Marriage to ex-Emperor Wilhelm II[edit]
In January 1922, a son of Princess Hermine sent birthday wishes to the exiled German Emperor Wilhelm II, who then invited the boy and his mother to Huis Doorn. Wilhelm found Hermine very attractive, and greatly enjoyed her company. The two had much in common, both being recently widowed: Hermine just over a year and a half before, and Wilhelm only nine months prior.

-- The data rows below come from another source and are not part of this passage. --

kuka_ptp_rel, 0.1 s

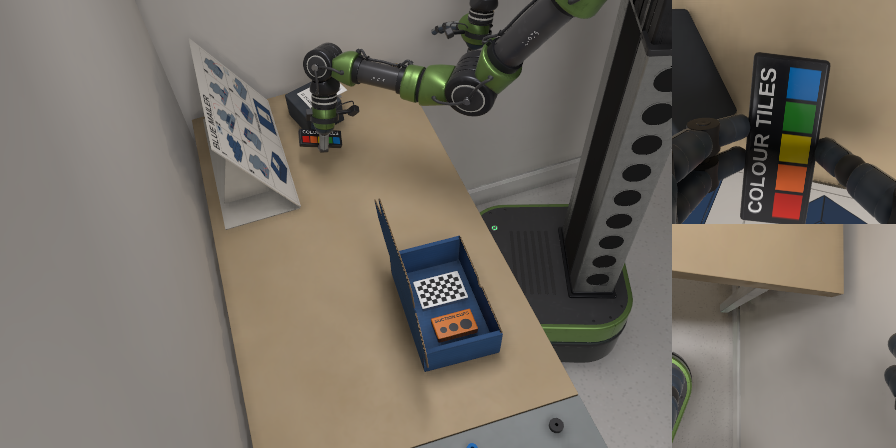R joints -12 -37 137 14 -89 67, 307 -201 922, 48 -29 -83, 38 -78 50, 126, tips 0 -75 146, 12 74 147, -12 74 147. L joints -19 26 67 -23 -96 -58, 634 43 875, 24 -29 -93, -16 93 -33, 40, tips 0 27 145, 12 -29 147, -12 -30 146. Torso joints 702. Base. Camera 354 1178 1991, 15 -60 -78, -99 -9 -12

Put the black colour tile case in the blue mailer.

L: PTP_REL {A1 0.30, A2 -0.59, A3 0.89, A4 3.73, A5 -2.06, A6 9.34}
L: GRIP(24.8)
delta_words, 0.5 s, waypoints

By early 1922, Wilhelm was determined to marry Hermine. Despite grumblings from Wilhelm’s monarchist supporters and the objections of his children, 63-year-old Wilhelm and 34-year-old Hermine married on 5 November 1922 in Doorn.[3] By all accounts, it was a happy marriage. Hermine’s first husband had also been older than she was, by fourteen years. Wilhelm and Hermine were 5th cousins through common descent from George II of Great Britain.

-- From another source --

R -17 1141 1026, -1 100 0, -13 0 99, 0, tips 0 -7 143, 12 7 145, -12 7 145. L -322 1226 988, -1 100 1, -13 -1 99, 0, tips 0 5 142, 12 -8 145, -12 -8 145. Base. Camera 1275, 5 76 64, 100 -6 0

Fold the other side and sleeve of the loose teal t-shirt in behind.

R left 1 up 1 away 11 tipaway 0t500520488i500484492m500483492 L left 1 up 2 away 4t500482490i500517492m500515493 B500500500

In 1927, Hermine wrote An Empress in Exile: My Days in Doorn, an account of her life up to that time. She cared for the property management of Huis Doorn and by establishing her own relief organization, she stayed in contact with monarchist and nationalist circles in the Weimar Republic. Hermine also shared her husband’s antisemitism.[4] She remained a constant companion to the aging emperor until his death in 1941. They had no children.
Later life[edit]
Following the death of Wilhelm, Hermine returned to Germany to live on her first husband’s estate in Saabor, Lower Silesia. During the Vistula–Oder Offensive of early 1945, she fled from the advancing Red Army to her sister’s estate in Rossla, Thuringia. After the end of the Second World War, she was held under house arrest at Frankfurt on the Oder in the Soviet occupation zone, and later imprisoned in the Paulinenhof Internment Camp. On 7 August 1947, aged only 59, she died suddenly of a heart attack in a small flat in Frankfurt, while under strict guard by the Red Army occupation forces.[3] She was buried in the Antique Temple of Sanssouci Park, Potsdam, in what would become East Germany. Some years earlier, it was the resting place of several other members of the Imperial family, including Wilhelm’s first wife, Augusta Victoria of Schleswig-Holstein.